There are 42 species of Heliconius and a total of 69 species in the Heliconiina, which includes eight related genera.
Agraulis, Dione, Podotricha, Dryadula, and Dryas, termed the ‘basal’ genera by Brown (1981), have the wing venation of the discal cell of the hind wing open. These open cell heliconiines are relatively palatable, and so generally fast flying to avoid predation. Also, their highly dispersive populations are associated with open sunny habitats, where they visit unspecialised butterfly-pollinated flowers with short corollas and large floral displays (e.g. Lantana).

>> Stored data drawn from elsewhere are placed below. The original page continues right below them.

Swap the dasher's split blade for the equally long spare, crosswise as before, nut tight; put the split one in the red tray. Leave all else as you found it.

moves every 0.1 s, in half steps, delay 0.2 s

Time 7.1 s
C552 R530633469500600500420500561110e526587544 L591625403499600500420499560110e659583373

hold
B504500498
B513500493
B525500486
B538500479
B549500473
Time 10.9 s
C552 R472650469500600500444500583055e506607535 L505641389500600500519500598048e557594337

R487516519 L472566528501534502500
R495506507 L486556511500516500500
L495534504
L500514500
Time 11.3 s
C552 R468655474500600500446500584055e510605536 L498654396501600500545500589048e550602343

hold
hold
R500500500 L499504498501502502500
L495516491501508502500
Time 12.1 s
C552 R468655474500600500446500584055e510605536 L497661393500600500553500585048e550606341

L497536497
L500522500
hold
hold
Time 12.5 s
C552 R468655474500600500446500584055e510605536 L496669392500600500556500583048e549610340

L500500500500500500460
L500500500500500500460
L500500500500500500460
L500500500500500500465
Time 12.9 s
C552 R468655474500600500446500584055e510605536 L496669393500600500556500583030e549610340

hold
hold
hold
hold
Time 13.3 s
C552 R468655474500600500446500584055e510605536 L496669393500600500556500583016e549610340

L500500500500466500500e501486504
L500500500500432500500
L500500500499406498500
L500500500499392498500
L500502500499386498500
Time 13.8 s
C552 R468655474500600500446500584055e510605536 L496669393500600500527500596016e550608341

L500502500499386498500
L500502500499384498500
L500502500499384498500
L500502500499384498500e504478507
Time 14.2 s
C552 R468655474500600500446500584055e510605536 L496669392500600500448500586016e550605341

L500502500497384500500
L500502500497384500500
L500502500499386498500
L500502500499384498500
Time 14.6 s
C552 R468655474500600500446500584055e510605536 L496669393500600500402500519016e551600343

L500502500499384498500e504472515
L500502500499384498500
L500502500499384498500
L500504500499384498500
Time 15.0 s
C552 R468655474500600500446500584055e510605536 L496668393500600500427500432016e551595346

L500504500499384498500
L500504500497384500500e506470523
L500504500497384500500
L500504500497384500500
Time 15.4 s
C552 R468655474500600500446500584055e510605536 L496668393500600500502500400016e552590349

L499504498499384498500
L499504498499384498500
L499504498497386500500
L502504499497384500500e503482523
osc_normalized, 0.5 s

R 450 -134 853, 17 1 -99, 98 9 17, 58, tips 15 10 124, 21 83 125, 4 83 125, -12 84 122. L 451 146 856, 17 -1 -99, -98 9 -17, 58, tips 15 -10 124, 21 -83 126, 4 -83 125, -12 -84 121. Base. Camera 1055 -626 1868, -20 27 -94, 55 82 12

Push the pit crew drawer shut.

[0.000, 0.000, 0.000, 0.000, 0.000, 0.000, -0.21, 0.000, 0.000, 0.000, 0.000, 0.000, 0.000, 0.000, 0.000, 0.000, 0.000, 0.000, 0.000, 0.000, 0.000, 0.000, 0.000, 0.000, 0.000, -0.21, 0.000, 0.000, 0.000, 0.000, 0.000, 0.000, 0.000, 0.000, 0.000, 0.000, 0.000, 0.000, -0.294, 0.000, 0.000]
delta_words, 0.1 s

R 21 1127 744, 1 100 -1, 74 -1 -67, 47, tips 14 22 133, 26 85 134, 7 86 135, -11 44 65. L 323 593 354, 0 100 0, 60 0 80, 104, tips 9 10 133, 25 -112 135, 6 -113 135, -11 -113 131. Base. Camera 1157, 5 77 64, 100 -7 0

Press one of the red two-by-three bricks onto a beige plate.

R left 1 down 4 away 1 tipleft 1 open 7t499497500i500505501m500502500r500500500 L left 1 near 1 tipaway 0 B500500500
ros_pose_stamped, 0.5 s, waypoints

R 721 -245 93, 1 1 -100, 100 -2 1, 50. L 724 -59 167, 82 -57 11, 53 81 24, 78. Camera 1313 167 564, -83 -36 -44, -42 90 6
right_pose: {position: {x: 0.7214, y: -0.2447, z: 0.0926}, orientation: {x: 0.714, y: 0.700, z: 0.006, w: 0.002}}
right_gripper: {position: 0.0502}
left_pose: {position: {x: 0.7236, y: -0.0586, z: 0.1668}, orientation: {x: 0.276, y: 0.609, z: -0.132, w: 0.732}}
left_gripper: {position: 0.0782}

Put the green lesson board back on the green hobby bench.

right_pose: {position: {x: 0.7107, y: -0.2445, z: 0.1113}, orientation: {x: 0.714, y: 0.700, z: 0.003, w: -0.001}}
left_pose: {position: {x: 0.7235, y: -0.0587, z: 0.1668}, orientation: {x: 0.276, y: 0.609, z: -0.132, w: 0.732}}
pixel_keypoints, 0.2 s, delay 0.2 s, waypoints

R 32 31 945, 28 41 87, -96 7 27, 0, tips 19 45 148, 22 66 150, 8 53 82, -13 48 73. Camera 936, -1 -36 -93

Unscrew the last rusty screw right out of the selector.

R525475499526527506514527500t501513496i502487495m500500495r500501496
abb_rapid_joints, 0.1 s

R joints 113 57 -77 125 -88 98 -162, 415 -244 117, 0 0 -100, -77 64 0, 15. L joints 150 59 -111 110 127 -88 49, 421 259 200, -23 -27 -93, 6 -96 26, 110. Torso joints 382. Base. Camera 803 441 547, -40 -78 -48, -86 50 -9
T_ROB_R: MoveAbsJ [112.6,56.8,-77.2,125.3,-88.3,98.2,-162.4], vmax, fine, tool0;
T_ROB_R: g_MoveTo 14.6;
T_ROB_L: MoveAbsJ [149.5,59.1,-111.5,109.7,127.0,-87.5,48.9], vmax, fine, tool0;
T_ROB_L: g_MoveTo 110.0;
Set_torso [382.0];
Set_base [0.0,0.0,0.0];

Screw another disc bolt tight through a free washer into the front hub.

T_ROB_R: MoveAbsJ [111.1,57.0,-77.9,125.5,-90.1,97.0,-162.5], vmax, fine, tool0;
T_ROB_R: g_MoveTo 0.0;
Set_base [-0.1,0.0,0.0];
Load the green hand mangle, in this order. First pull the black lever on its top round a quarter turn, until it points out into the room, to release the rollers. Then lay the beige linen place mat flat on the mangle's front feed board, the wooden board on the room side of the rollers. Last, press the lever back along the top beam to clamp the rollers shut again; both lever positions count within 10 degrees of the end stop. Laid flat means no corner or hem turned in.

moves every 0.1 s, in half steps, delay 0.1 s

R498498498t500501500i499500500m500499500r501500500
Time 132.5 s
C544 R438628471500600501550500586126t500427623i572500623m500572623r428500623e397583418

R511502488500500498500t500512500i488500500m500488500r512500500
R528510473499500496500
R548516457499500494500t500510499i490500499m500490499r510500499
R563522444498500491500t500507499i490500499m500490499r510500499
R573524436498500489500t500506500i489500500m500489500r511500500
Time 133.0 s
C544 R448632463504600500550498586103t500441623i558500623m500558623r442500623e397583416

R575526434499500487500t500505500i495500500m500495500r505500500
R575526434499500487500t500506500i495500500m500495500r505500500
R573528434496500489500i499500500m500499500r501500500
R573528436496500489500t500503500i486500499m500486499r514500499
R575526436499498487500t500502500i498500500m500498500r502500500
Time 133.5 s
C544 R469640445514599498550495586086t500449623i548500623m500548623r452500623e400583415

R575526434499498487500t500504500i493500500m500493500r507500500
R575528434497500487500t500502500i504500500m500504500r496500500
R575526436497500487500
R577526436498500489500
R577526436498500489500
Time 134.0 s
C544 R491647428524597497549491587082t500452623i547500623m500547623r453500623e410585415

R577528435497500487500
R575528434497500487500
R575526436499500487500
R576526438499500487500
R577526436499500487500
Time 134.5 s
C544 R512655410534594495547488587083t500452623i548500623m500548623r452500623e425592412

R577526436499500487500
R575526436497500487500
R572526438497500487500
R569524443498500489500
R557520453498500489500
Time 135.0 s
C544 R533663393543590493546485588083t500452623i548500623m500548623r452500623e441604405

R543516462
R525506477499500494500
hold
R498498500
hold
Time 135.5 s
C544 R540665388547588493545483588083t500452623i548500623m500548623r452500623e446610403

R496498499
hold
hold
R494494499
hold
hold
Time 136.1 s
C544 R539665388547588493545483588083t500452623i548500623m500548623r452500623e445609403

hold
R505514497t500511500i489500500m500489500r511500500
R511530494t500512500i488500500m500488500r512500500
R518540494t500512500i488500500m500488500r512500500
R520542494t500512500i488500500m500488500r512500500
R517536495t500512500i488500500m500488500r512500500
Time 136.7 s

The remaining genera Eueides, Neruda, and Heliconius (we here subsume the genus Laparus into Heliconius), termed the ‘advanced genera’ by Brown (1981), are the most diverse in terms of numbers of species. All of these possess a closed hind wing discal cell. The closed-cell genera, Eueides, Neruda and Heliconius are relatively unpalatable, warningly coloured and slow flying. Their wing patterns are simple and composed of a few striking pattern elements adapted for warning colouration.
In the last sixty years seven major studies have addressed the systematics of the passion-vine butterflies or Heliconiina (Brower, 1994; Brower & Egan, 1997; Brown, 1981; Emsley, 1963; Emsley, 1965; Michener, 1942; Penz, 1999). These phylogenetic hypotheses are in conflict with one another, in particular with regard to the relationships among the genera Heliconius, Eueides, Neruda and Laparus, leading to disagreement over the origin of the derived behavioural trait, pollen feeding.
The most recent attempt to resolve the phylogenetic relationships in the group, using molecular markers, showed that Heliconius is paraphyletic, with Laparus doris and Neruda falling within the genus (Beltran et al., 2007). This suggests a single origin for pollen feeding but with a loss of the trait in Neruda. However, different genes are not congruent in their placement of Neruda therefore monophyly of the pollen feeding species cannot be ruled out. There was also a highly supported pupal-mating clade (H. erato, H. sapho and relatives) suggesting that pupal-mating behaviour evolved only once. In addition, there were three independent origins for larval gregariousness from a solitary ancestor, showing that gregarious larval behaviour arose after warning coloration.
Beltran M, Jiggins CD, Brower AVZ, Bermingham E, Mallet M. 2007. Do pollen feeding, pupal-mating and larval gregariousness have a single origin in Heliconius butterflies? Inferences from multilocus DNA sequence data. Biological Journal of the Linnean Society in press.
Brower AVZ. 1994. Phylogeny of Heliconius butterflies inferred from mitochondrial DNA sequences (Lepidoptera: Nymphalidae). Molecular Phylogenetics and Evolution 3: 159-174.
Brower AVZ, and Egan MG. 1997. Cladistics of Heliconius butterflies and relatives (Nymphalidae: Heliconiini): the phylogenetic position of Eueides based on sequences from mtDNA and a nuclear gene. Proc. R. Soc. Lond. B 264: 969-977.
Brown KS, Jr. 1981. The biology of Heliconius and related genera. Ann. Rev. Entomol. 26: 427-456.
Emsley M. 1963. A morphological study of imagine Heliconiinae (Lep.: Nymphalidae) with a consideration of the evolutionary relationships within the group. Zoologica NY 48: 85-130.
Emsley MG. 1965. Speciation in Heliconius (Lep., Nymphalidae): morphology and geographic distribution. Zoologica, New York 50: 191-254.
Michener CD. 1942. A generic revision of the Heliconiinae (Lepidoptera, Nymphalidae). Amer. Mus. Novit. 1197: 1-8.
Penz CM. 1999. Higher level phylogeny for the passion-vine butterflies (Nymphalidae, Heliconiinae) based on early stage and adult morphology. Zoo. J. Linn. Soc. 127: 277-344.